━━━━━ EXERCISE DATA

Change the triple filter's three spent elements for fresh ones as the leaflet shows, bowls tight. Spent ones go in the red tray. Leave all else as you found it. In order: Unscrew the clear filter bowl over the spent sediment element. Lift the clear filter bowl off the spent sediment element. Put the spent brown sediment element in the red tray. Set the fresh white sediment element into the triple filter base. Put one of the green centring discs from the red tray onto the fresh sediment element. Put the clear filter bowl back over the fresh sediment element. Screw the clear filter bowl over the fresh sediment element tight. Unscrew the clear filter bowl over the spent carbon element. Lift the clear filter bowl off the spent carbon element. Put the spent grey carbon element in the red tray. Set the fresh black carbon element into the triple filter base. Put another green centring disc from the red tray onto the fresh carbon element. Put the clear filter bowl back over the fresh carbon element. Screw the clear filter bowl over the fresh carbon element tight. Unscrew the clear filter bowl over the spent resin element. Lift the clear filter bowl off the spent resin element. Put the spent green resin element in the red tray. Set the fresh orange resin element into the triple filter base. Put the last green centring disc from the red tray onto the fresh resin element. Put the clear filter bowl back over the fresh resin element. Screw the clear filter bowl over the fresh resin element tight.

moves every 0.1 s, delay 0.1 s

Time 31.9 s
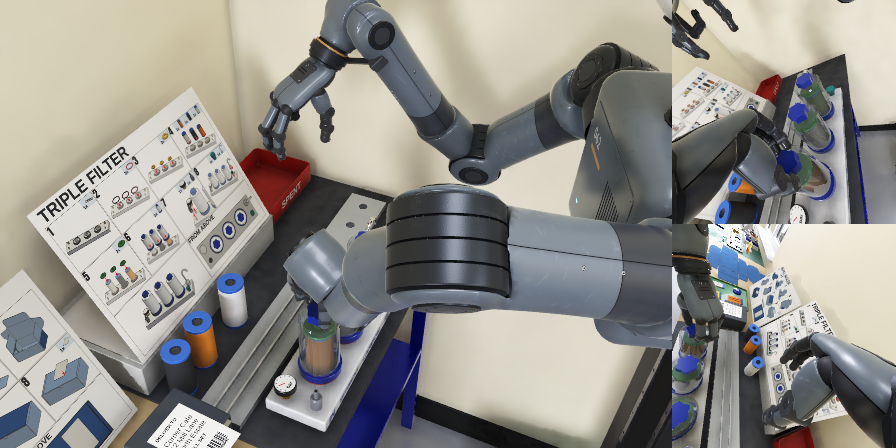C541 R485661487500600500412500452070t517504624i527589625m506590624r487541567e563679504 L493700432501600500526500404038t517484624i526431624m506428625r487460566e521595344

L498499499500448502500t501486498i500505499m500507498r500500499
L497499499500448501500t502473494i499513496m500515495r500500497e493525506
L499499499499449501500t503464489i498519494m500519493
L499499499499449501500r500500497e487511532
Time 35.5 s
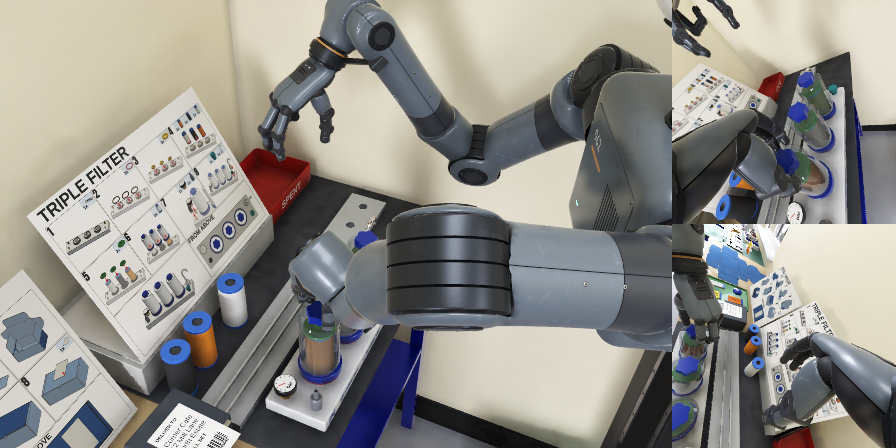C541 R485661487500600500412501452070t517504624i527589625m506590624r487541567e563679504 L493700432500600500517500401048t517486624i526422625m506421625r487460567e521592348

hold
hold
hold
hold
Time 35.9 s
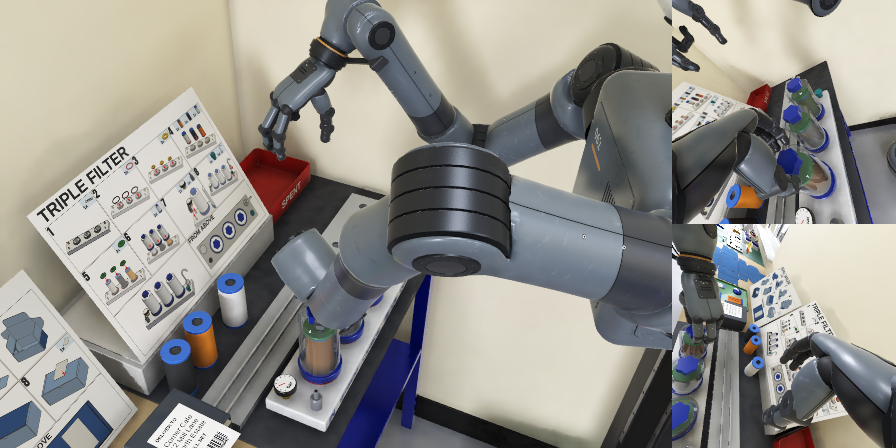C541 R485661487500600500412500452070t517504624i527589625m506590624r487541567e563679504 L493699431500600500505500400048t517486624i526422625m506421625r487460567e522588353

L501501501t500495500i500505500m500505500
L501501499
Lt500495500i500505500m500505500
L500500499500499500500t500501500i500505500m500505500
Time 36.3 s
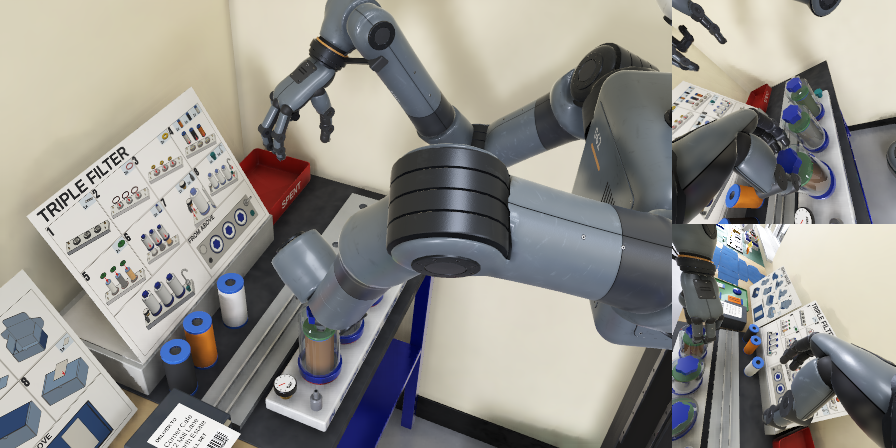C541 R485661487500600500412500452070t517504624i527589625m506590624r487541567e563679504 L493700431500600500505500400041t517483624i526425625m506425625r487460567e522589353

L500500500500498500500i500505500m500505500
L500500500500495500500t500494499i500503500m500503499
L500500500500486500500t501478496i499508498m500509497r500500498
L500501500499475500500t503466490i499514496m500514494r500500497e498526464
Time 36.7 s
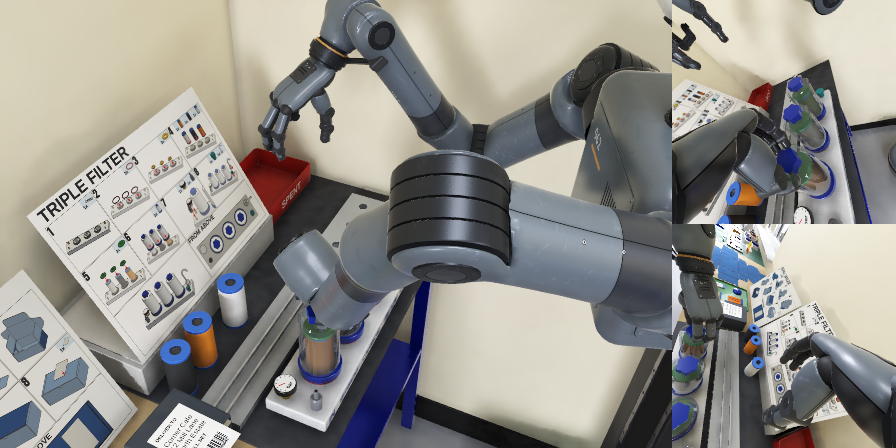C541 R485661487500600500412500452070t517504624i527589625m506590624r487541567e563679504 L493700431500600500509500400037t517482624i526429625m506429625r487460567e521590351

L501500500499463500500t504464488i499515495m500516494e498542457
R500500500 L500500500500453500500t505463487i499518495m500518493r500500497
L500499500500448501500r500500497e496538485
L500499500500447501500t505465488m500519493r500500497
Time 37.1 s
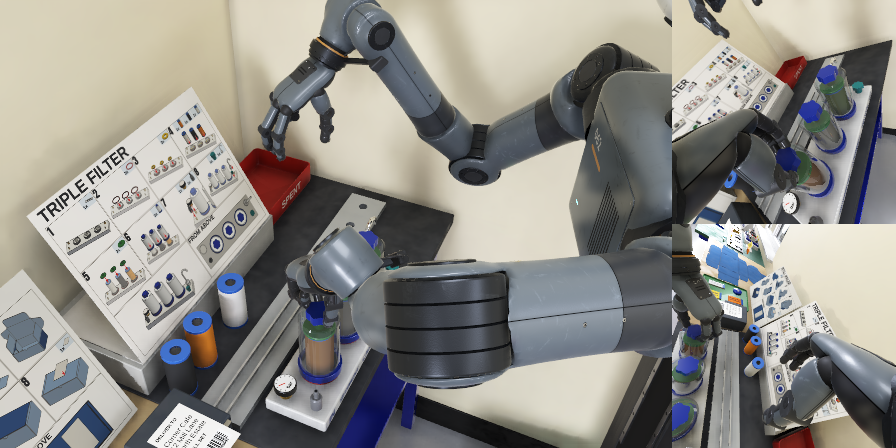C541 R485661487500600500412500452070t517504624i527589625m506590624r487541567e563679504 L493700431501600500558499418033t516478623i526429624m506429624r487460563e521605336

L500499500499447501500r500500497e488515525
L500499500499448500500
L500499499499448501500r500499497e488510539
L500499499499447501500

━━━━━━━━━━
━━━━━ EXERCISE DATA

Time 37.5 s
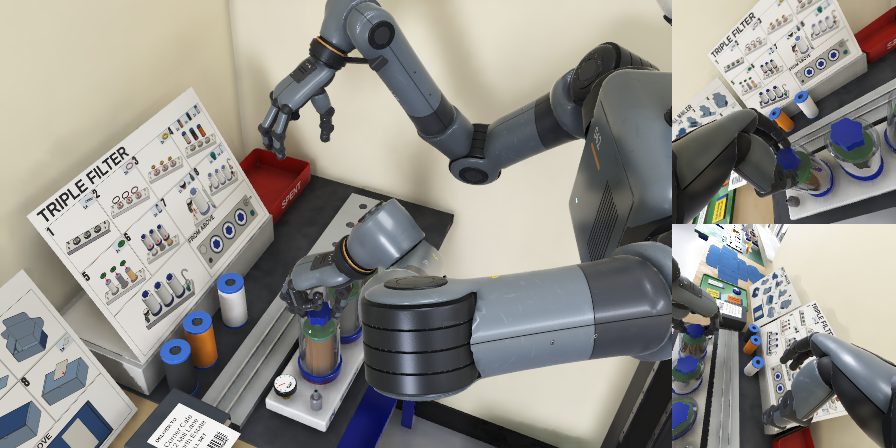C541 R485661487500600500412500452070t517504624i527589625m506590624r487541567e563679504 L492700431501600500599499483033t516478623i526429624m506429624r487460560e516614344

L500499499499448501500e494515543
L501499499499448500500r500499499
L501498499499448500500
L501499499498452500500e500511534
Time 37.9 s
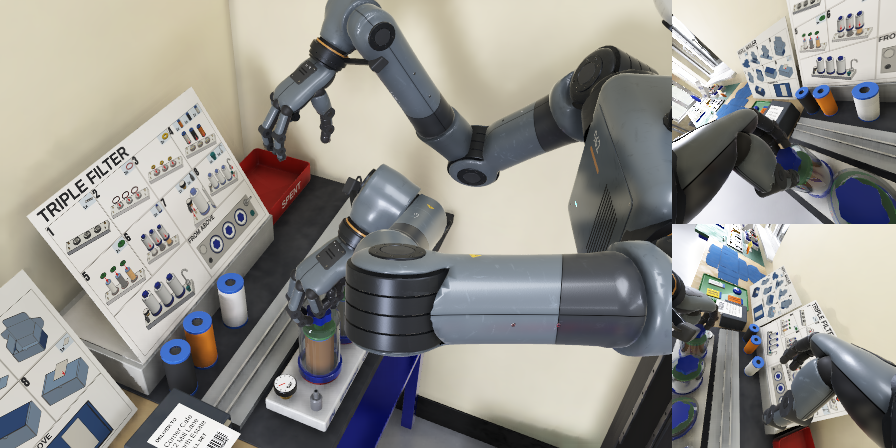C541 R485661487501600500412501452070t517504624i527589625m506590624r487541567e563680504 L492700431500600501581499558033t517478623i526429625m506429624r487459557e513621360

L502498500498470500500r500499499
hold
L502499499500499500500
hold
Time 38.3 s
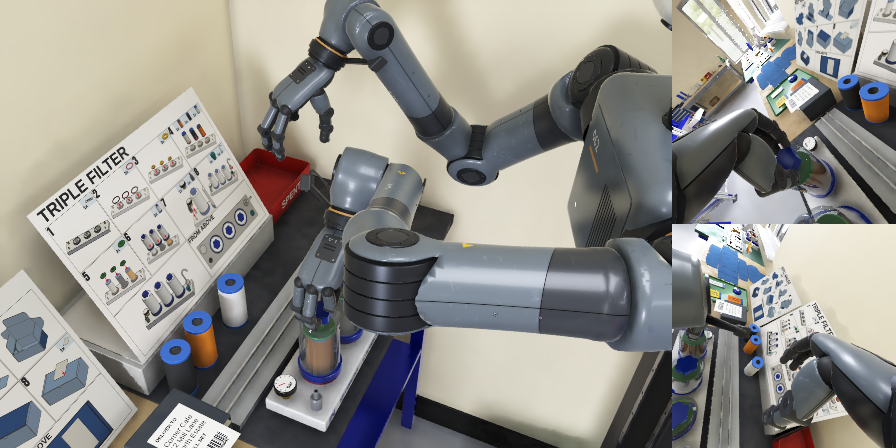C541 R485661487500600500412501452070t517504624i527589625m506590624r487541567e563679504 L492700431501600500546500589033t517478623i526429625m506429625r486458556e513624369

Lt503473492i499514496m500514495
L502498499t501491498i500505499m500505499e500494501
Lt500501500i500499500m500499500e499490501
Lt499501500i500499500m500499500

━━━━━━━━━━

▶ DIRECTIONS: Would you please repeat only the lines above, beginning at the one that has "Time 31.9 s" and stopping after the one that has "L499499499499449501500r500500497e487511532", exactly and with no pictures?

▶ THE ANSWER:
Time 31.9 s
C541 R485661487500600500412500452070t517504624i527589625m506590624r487541567e563679504 L493700432501600500526500404038t517484624i526431624m506428625r487460566e521595344

L498499499500448502500t501486498i500505499m500507498r500500499
L497499499500448501500t502473494i499513496m500515495r500500497e493525506
L499499499499449501500t503464489i498519494m500519493
L499499499499449501500r500500497e487511532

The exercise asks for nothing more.